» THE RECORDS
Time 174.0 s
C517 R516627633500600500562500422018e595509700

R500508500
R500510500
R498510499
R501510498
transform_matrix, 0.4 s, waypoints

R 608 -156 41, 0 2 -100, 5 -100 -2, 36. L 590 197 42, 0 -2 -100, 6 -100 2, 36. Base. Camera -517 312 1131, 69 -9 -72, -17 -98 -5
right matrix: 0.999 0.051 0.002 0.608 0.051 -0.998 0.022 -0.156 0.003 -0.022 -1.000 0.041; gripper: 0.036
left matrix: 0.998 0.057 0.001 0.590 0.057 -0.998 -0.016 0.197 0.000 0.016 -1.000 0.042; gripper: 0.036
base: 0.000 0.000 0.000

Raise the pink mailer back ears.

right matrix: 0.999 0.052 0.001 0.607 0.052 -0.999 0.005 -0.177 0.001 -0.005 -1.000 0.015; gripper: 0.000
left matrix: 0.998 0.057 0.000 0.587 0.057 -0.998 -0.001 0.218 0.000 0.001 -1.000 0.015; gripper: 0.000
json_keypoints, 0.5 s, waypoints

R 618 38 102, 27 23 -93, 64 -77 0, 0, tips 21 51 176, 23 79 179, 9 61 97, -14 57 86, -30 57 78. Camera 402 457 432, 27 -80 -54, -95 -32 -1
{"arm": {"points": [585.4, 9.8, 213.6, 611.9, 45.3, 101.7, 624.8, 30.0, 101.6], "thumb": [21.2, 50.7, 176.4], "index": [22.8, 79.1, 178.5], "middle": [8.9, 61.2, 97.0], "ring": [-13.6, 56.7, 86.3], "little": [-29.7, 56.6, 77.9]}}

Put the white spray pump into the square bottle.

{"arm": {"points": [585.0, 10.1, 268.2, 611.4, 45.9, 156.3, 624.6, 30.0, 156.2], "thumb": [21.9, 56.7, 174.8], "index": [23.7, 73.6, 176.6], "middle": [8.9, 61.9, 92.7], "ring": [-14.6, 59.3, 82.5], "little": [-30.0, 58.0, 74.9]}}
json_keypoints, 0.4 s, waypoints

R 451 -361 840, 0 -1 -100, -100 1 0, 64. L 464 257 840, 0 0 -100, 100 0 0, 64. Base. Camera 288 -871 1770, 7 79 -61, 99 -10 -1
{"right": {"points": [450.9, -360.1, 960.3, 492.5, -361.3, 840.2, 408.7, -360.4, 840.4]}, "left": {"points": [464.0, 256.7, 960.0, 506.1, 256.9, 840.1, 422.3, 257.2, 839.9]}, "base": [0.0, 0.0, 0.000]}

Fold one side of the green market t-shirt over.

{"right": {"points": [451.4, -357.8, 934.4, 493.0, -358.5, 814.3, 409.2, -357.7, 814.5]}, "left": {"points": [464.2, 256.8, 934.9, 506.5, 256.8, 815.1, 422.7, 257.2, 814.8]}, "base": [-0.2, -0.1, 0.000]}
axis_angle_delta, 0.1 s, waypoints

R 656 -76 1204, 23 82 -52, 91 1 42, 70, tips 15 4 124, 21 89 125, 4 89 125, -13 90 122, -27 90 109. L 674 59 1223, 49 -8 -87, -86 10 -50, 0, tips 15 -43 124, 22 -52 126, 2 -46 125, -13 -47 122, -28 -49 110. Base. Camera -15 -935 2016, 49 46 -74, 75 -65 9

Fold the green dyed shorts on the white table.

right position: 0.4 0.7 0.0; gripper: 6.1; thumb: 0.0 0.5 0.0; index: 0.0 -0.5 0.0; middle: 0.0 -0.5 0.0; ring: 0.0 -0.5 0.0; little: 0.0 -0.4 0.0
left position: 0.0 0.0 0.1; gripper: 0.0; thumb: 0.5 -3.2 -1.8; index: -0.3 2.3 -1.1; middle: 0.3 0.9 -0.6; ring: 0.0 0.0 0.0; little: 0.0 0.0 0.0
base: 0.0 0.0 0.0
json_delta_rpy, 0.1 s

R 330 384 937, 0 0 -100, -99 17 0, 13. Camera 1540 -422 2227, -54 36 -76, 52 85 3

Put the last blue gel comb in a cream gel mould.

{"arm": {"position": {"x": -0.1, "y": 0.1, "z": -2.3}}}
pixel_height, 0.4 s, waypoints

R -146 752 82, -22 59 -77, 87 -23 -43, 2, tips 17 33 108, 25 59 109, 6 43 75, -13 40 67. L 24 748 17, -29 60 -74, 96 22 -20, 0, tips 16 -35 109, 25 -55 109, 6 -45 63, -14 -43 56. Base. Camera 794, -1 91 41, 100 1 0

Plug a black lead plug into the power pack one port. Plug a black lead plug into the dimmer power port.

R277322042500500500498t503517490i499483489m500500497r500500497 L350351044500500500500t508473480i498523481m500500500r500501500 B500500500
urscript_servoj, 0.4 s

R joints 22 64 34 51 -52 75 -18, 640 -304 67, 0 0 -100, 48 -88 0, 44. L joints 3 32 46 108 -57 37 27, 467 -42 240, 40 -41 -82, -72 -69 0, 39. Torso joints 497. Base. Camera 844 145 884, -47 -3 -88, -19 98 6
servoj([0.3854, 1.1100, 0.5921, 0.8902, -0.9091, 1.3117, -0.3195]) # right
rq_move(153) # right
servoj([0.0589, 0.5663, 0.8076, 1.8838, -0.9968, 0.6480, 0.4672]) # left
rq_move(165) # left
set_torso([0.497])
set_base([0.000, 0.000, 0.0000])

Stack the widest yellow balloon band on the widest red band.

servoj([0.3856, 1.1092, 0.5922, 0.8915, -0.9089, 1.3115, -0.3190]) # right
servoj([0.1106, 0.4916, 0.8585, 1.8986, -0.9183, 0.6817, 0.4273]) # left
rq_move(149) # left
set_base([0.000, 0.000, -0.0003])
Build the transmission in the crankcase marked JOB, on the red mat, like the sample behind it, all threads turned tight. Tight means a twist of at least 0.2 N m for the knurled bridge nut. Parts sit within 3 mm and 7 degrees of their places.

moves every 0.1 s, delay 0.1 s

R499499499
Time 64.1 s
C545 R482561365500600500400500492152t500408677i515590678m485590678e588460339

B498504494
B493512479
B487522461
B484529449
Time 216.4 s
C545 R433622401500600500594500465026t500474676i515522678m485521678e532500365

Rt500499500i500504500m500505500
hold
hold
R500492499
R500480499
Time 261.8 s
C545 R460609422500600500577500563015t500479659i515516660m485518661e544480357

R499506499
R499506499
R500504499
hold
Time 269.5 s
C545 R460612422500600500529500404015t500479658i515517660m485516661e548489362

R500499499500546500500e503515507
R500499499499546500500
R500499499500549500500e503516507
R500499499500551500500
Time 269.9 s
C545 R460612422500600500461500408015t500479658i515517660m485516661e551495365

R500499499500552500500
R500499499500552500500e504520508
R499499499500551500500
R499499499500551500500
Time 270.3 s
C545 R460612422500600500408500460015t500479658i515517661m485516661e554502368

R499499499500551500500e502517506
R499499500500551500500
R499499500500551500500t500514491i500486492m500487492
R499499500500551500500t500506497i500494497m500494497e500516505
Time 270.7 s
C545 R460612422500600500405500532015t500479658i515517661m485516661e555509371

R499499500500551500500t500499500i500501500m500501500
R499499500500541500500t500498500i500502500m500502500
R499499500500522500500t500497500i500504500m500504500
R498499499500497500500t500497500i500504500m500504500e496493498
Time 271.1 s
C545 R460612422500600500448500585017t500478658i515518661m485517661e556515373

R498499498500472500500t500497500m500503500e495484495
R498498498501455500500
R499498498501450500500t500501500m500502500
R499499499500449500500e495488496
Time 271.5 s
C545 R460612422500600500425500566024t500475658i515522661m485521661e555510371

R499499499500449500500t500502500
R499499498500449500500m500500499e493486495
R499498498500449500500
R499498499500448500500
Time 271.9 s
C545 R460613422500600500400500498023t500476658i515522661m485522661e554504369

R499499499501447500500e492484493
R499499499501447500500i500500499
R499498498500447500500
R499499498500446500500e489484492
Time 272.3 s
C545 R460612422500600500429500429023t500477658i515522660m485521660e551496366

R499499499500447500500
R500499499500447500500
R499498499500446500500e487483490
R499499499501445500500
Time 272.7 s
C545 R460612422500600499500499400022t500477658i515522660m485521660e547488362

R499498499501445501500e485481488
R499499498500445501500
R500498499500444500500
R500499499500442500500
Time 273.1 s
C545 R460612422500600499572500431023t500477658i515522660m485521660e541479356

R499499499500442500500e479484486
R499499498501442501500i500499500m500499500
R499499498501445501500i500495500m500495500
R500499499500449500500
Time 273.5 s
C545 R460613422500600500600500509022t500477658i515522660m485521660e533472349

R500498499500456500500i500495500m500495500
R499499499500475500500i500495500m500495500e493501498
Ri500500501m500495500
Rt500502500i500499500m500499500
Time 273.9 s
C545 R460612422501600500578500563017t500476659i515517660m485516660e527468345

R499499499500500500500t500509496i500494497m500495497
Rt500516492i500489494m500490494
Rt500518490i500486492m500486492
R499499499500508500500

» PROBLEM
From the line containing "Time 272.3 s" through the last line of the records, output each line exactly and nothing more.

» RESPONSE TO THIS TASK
Time 272.3 s
C545 R460612422500600500429500429023t500477658i515522660m485521660e551496366

R499499499500447500500
R500499499500447500500
R499498499500446500500e487483490
R499499499501445500500
Time 272.7 s
C545 R460612422500600499500499400022t500477658i515522660m485521660e547488362

R499498499501445501500e485481488
R499499498500445501500
R500498499500444500500
R500499499500442500500
Time 273.1 s
C545 R460612422500600499572500431023t500477658i515522660m485521660e541479356

R499499499500442500500e479484486
R499499498501442501500i500499500m500499500
R499499498501445501500i500495500m500495500
R500499499500449500500
Time 273.5 s
C545 R460613422500600500600500509022t500477658i515522660m485521660e533472349

R500498499500456500500i500495500m500495500
R499499499500475500500i500495500m500495500e493501498
Ri500500501m500495500
Rt500502500i500499500m500499500
Time 273.9 s
C545 R460612422501600500578500563017t500476659i515517660m485516660e527468345

R499499499500500500500t500509496i500494497m500495497
Rt500516492i500489494m500490494
Rt500518490i500486492m500486492
R499499499500508500500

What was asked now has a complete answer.